Methods:  We searched MEDLINE, EMBASE, and Cochrane Library for randomized controlled trials that compared enoxaparin to oral anticoagulant (apixaban, dabigatran, rivaroxaban) thromboprophylaxis in elective total knee or hip arthroplasty. Total VTE and bleeding events were pooled using fixed-effects meta-analysis and heterogeneity assessed with the I2 statistic. We conducted adjusted indirect comparisons of bid vs once-daily enoxaparin regimes based on new oral anticoagulants as common comparators.

Results:  Fourteen randomized controlled trials in hip and knee replacement surgery met the inclusion criteria. Adjusted indirect comparison showed that bid enoxaparin was significantly more effective in preventing VTE than enoxaparin once daily (relative risk [RR], 0.71; 95% CI, 0.61-0.83; P < .00001).

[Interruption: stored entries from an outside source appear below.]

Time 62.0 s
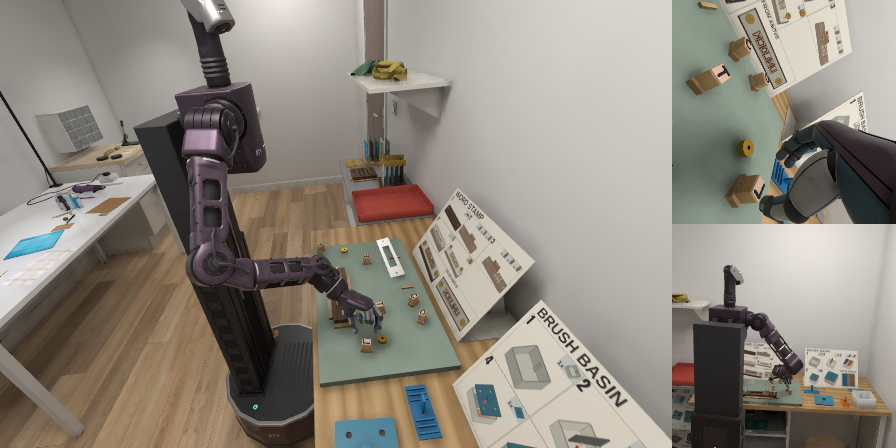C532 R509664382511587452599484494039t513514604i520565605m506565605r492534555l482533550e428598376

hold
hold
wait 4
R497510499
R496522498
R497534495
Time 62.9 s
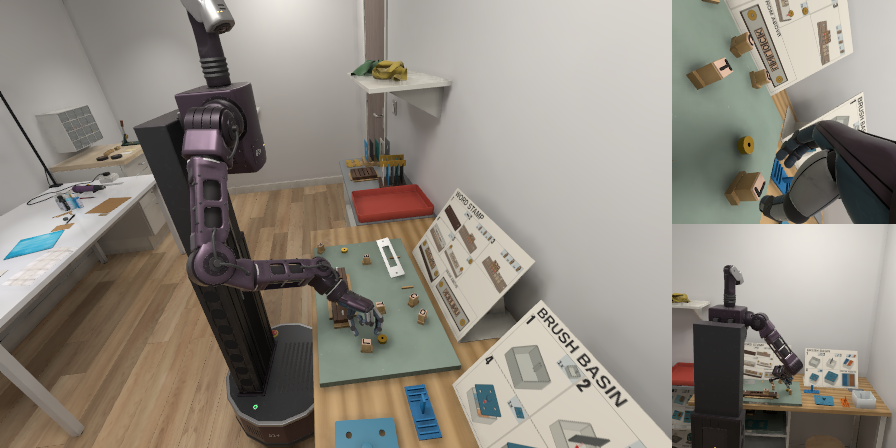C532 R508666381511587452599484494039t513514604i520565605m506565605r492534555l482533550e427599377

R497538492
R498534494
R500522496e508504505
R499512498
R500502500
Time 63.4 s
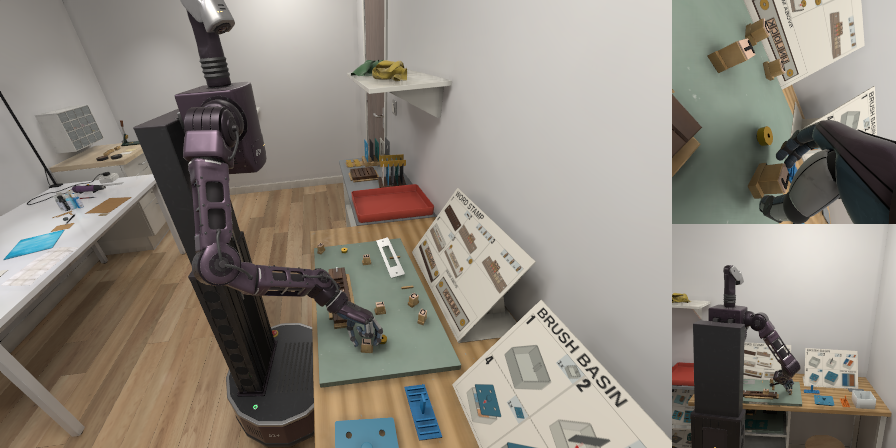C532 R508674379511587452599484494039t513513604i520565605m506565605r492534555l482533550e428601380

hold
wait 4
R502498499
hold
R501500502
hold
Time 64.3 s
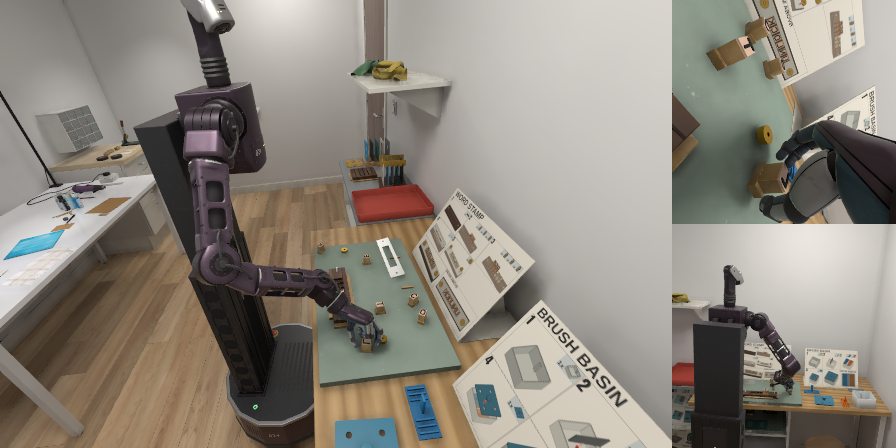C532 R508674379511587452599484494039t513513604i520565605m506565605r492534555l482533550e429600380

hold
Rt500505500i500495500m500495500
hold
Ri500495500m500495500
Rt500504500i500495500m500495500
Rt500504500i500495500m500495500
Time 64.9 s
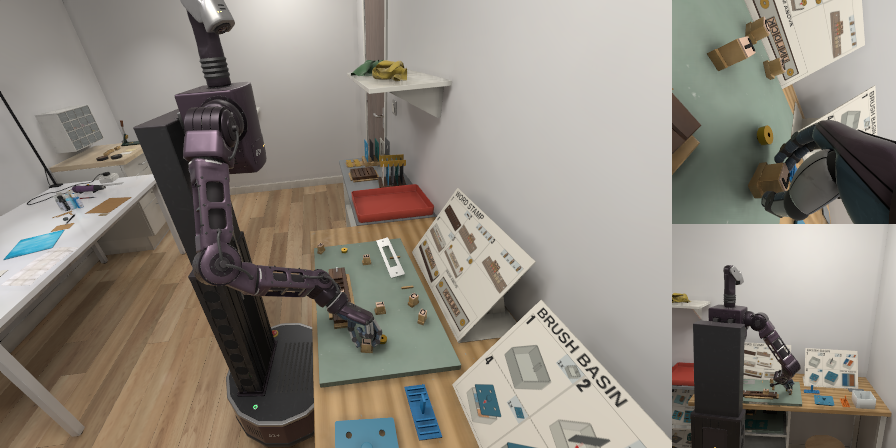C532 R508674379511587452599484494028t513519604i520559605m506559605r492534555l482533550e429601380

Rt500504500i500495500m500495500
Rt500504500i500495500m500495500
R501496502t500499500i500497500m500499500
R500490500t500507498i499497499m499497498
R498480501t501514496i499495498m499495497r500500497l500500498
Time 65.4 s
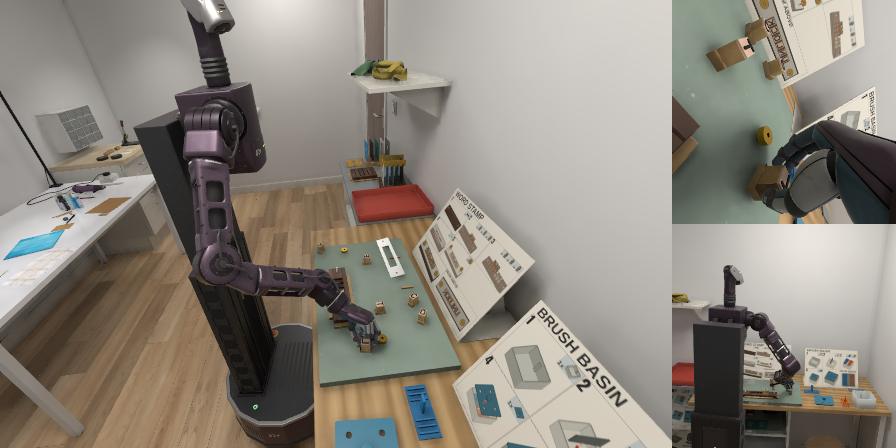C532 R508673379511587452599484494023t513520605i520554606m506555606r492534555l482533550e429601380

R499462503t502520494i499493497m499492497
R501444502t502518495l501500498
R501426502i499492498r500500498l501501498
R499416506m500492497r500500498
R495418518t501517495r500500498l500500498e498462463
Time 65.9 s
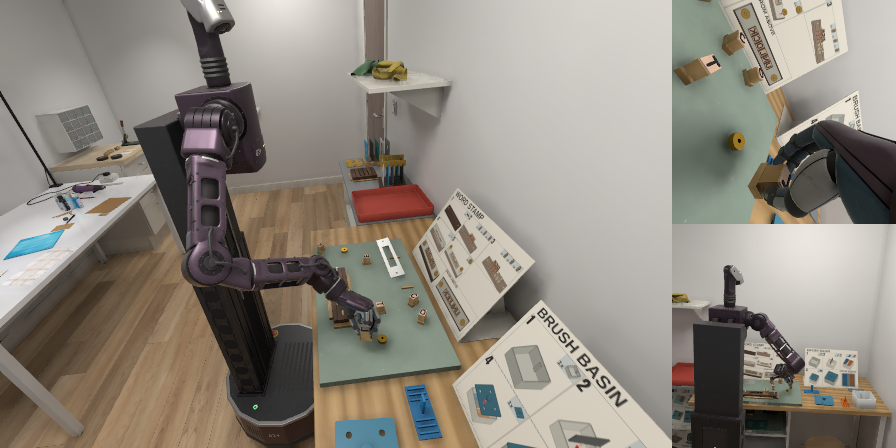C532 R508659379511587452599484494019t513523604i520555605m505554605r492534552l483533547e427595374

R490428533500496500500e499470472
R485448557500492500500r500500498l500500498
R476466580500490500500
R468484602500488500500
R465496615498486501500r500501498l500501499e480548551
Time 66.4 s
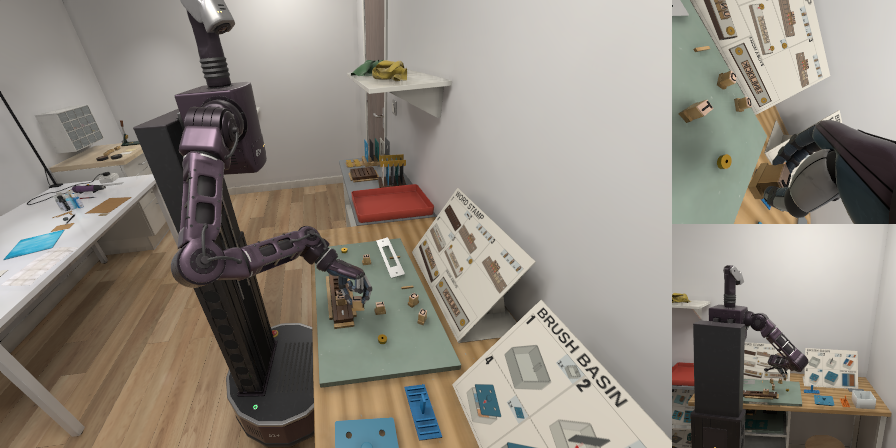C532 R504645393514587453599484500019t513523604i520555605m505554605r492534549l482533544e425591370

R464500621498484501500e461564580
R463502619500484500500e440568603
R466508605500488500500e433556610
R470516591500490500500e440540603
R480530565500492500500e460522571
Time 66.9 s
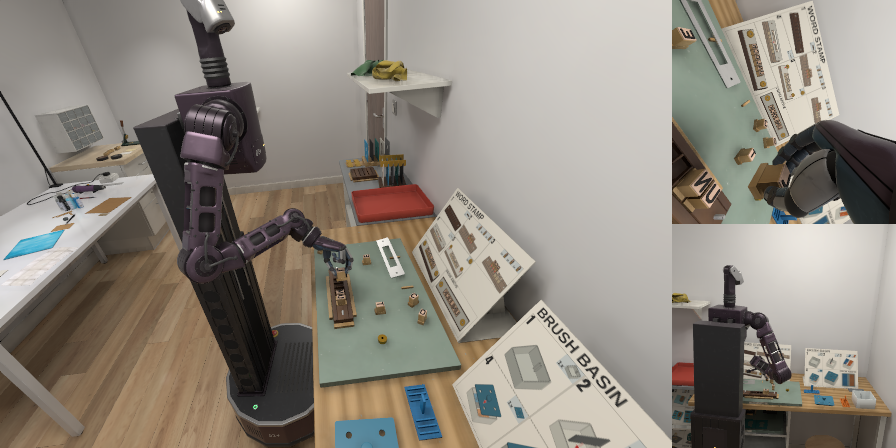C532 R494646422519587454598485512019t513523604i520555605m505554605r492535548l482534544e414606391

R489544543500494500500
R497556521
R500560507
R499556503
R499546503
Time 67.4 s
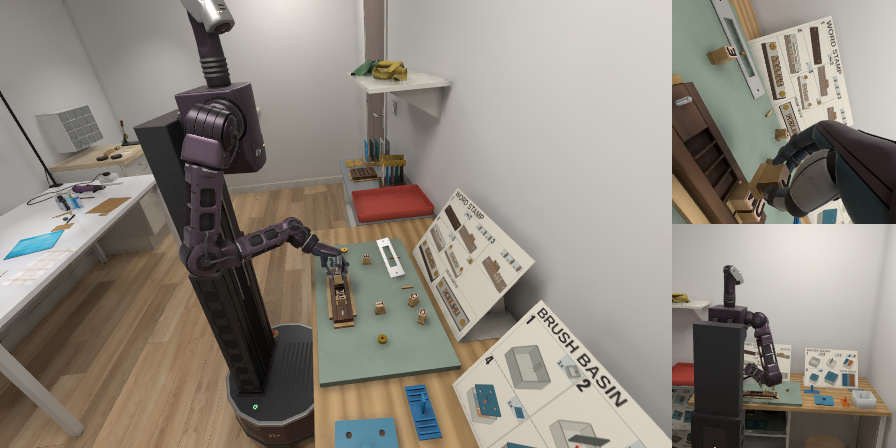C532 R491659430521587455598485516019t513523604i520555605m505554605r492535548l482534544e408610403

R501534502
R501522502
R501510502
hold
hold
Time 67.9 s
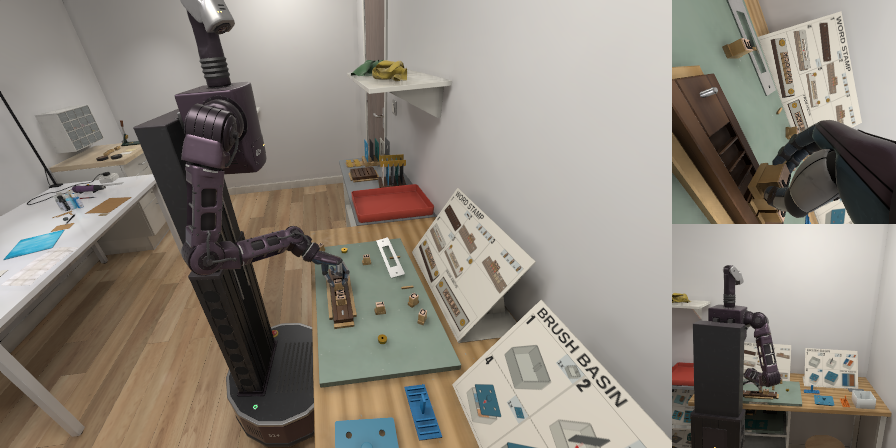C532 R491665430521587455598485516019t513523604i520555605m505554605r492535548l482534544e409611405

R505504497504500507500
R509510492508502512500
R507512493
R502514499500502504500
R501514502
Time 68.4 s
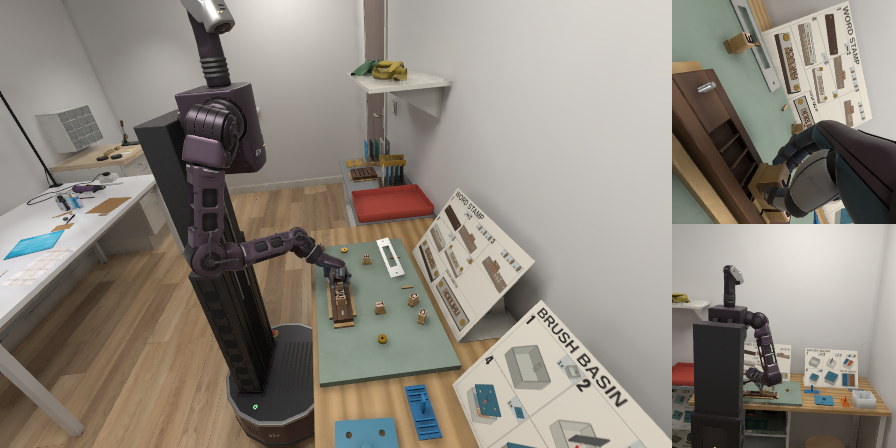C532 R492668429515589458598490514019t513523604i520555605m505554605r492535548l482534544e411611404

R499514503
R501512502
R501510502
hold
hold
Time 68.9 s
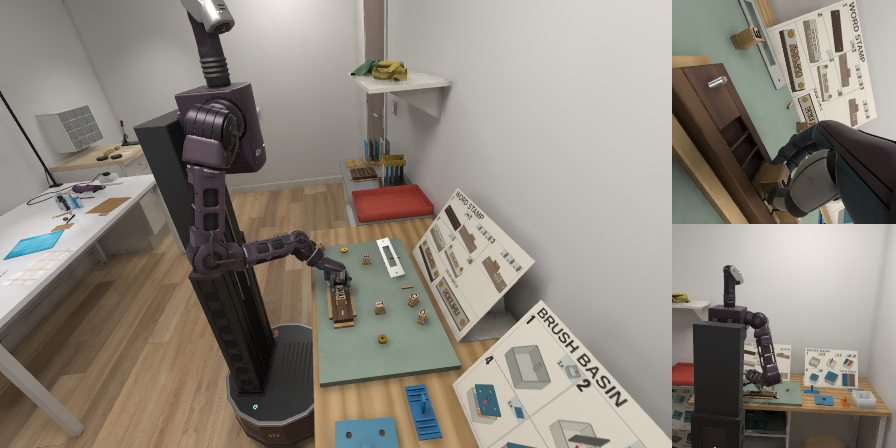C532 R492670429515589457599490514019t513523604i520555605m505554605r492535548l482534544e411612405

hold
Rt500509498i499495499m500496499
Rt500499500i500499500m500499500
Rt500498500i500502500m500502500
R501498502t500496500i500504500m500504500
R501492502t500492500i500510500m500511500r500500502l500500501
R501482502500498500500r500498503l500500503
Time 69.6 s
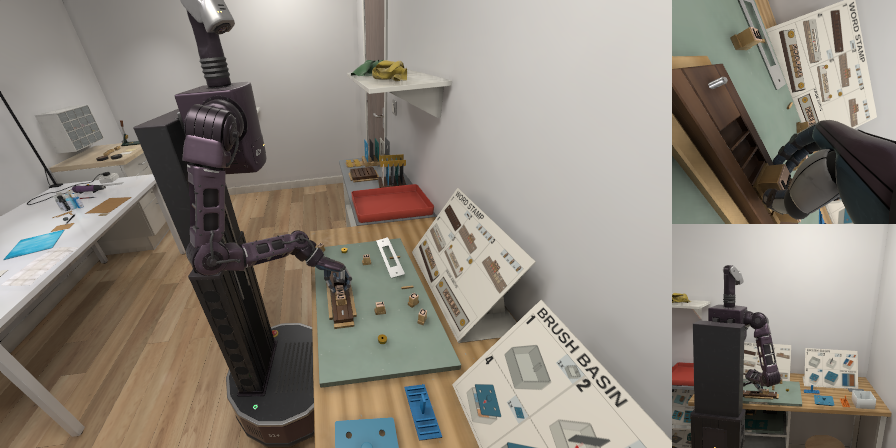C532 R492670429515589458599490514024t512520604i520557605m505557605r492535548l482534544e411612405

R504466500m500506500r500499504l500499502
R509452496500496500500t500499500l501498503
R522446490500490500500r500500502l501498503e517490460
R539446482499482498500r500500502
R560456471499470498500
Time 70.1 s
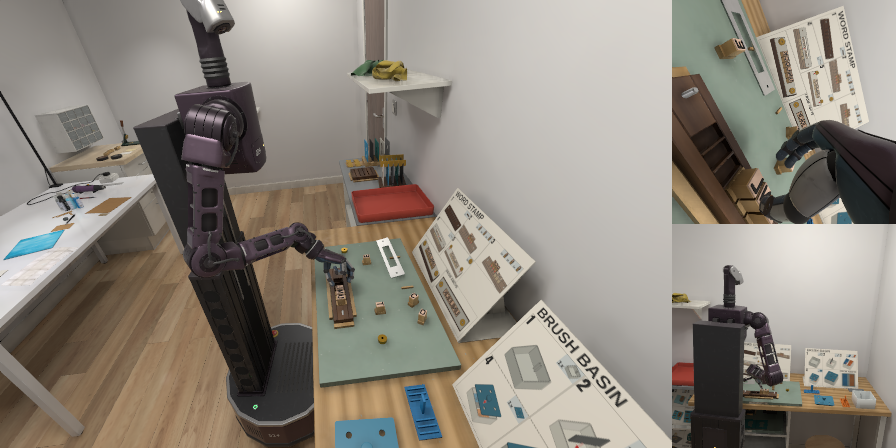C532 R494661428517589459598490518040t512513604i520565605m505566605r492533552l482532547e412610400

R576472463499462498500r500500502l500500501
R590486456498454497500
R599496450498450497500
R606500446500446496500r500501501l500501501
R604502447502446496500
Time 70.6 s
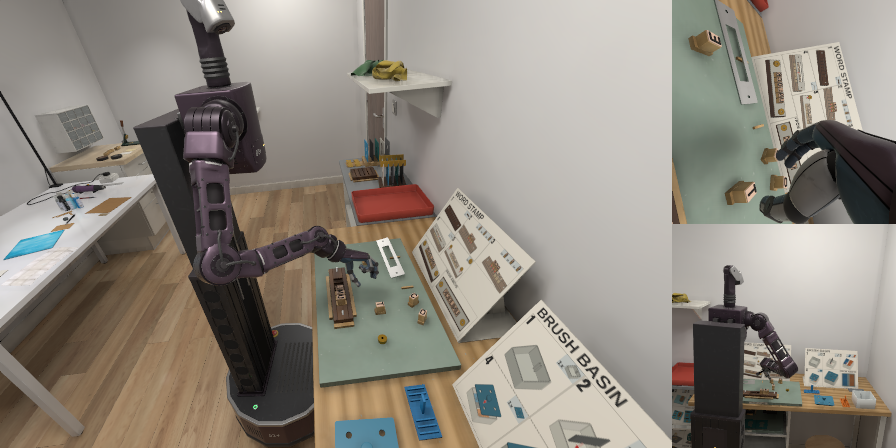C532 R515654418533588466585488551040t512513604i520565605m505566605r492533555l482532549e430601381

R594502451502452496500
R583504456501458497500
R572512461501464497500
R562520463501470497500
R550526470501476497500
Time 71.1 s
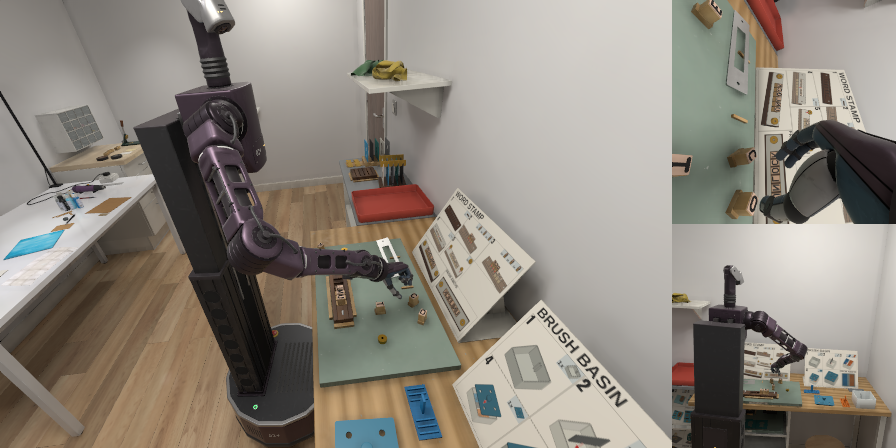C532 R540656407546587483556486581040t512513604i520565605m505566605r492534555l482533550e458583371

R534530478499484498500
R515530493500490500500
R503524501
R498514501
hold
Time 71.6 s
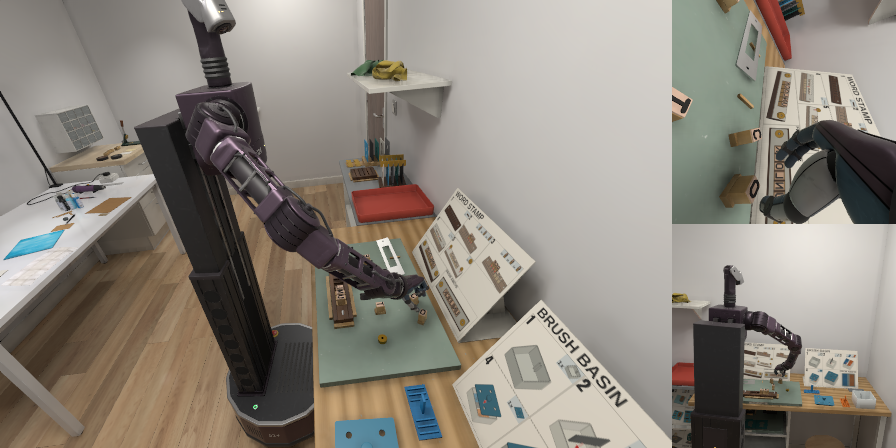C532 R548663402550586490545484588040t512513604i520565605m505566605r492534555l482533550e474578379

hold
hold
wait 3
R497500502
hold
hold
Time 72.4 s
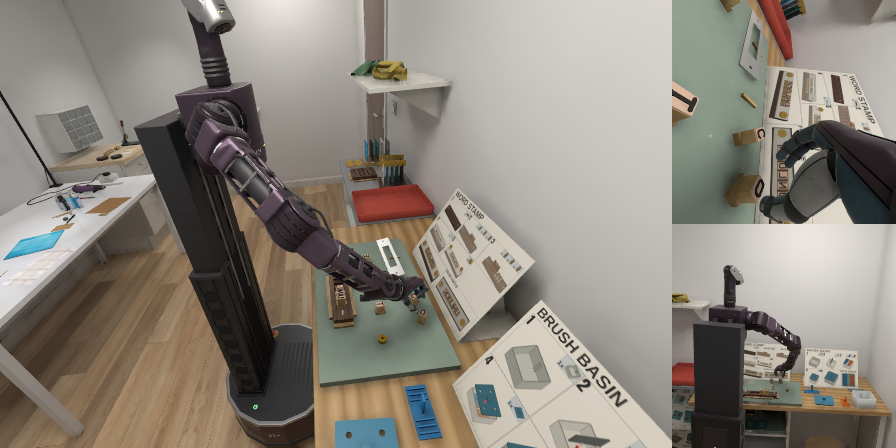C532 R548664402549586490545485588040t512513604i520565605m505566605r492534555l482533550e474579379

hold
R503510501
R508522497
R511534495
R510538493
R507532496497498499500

For major and clinically relevant hemorrhage, adjusted indirect comparison showed that enoxaparin bid was nonsignificantly associated with increased risk of bleeding (RR 1.27; 95% CI, 0.97-1.65; P = .08) above that of enoxaparin once daily. Subgroup analysis limited to total knee arthroplasty trials showed similar results.

Conclusions:  The use of once-daily enoxaparin regimen as control in clinical trials will lead to more favorable estimates of relative efficacy for the new oral anticoagulants than if enoxaparin 30 mg bid had been chosen as a comparator.